Cass
and Azzie lay next to each other on the roof of the Crystal Hall. Though winter had already begun to sneak
near--the ever-extending thistlevine moors that surrounded the temple in a swirl
of scarlet bending to the biting breezes--the two on the roof were warm, covered
in a sunlit swath. The distant blue of
the sky wasn’t as cold from where they drank in the subdued heat. Cass kept his eyes closed, seeing the red of
his eyelids where the light illuminated his blood. A second had him considering if he could pick
the capillaries out from the mass of vermillion that glared before him, but
when he tried, he just gave himself a headache.
“I’m
going to Larsica,” Azzie suddenly said from his left. Cass let her words settle about him and then
turned over, opening his eyes to trace her profile. The sunlight outlined her face in a thin,
glowing thread over the curve of her brow and down the gentle slope of her
nose. Her eyelashes were long against
pale cheeks like the rosy flesh of a halved apple. He sighed, a hand reaching to stroke at the
platinum strands of her hair that twisted around her head against the glass
they laid upon.
“Why?” he asked, voice
thick with lingering silence. Cass’s
hand slid nearer to her until he stroked his knuckles against her jaw. Warm….
“I’ve decided after being
involved in the rebellion in Deilos that I’d rather wander and hire myself out
over the country,” Azzie told him, unmoving against his touch. He watched the odd twitching of her eyes
beneath the thin folds of skin that hid them.

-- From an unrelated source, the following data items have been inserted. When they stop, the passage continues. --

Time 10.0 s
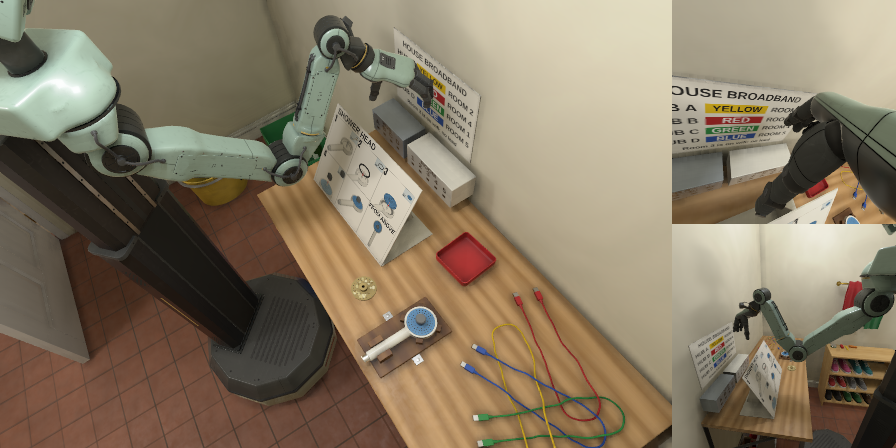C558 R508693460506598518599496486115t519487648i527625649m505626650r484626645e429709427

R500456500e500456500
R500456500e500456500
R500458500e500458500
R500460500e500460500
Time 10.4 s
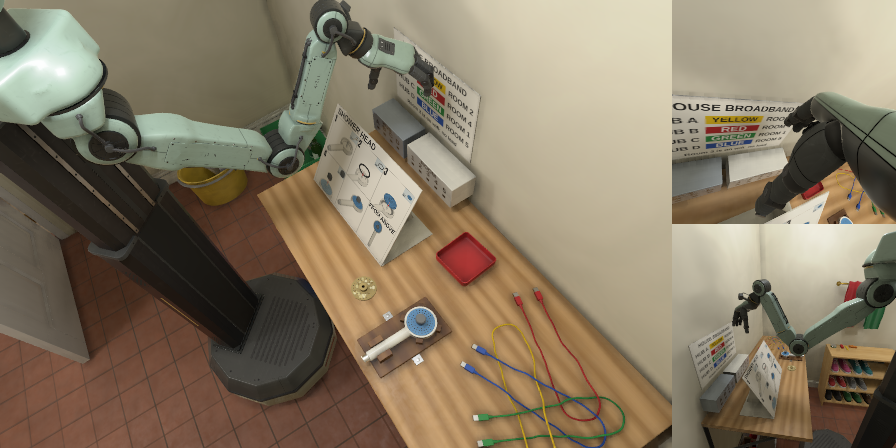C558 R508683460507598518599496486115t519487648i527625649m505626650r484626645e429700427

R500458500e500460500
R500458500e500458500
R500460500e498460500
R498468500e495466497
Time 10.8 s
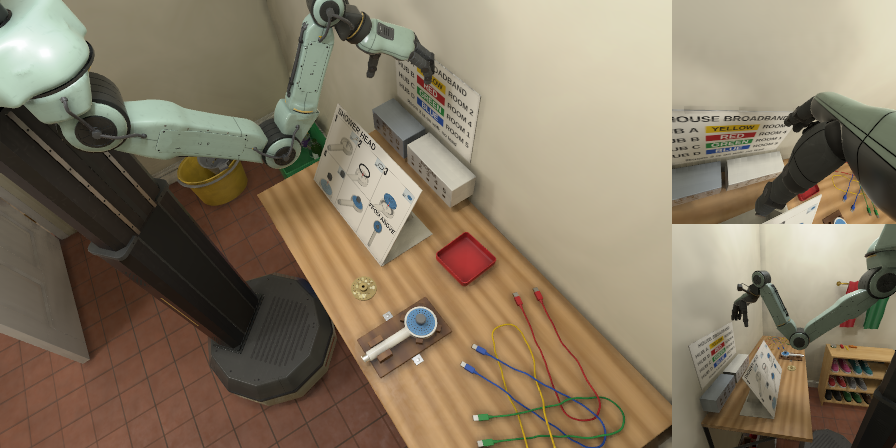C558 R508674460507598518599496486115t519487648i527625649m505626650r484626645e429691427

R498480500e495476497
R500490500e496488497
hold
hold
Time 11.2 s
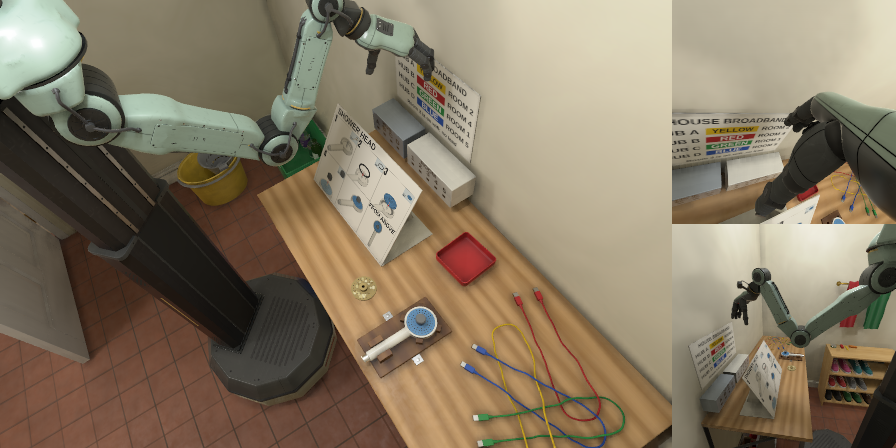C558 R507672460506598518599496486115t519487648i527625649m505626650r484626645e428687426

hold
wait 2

He wondered if she could see the vessels.
“A mercenary, then,” he
said. “It suits you.” She hummed in agreement and nodded.
“You should leave too,”
she said. “You stay here another month
and you’ll end up massacring the Merloc.
Or they’ll massacre you.”
“But I wouldn’t know where
to go,” Cass muttered, tugging a strand of Azzie’s hair to his face so he could
flick it across his dried lips. “Though
you are right, this place is making me crazy.”
“At least they had the
sense to let you stay here with me,” she said.
A sigh
came after and as the sun rolled behind a cloud, she turned and looked at him
now. Though her razor-colored eyes
glittered and she had no smile on her lips, Cass could feel the soft touch of
her tenderness in the reservoir of his heart, a ripple that extended through
and steadied the rigid clamor of unknown that had begun to rise in him. He breathed.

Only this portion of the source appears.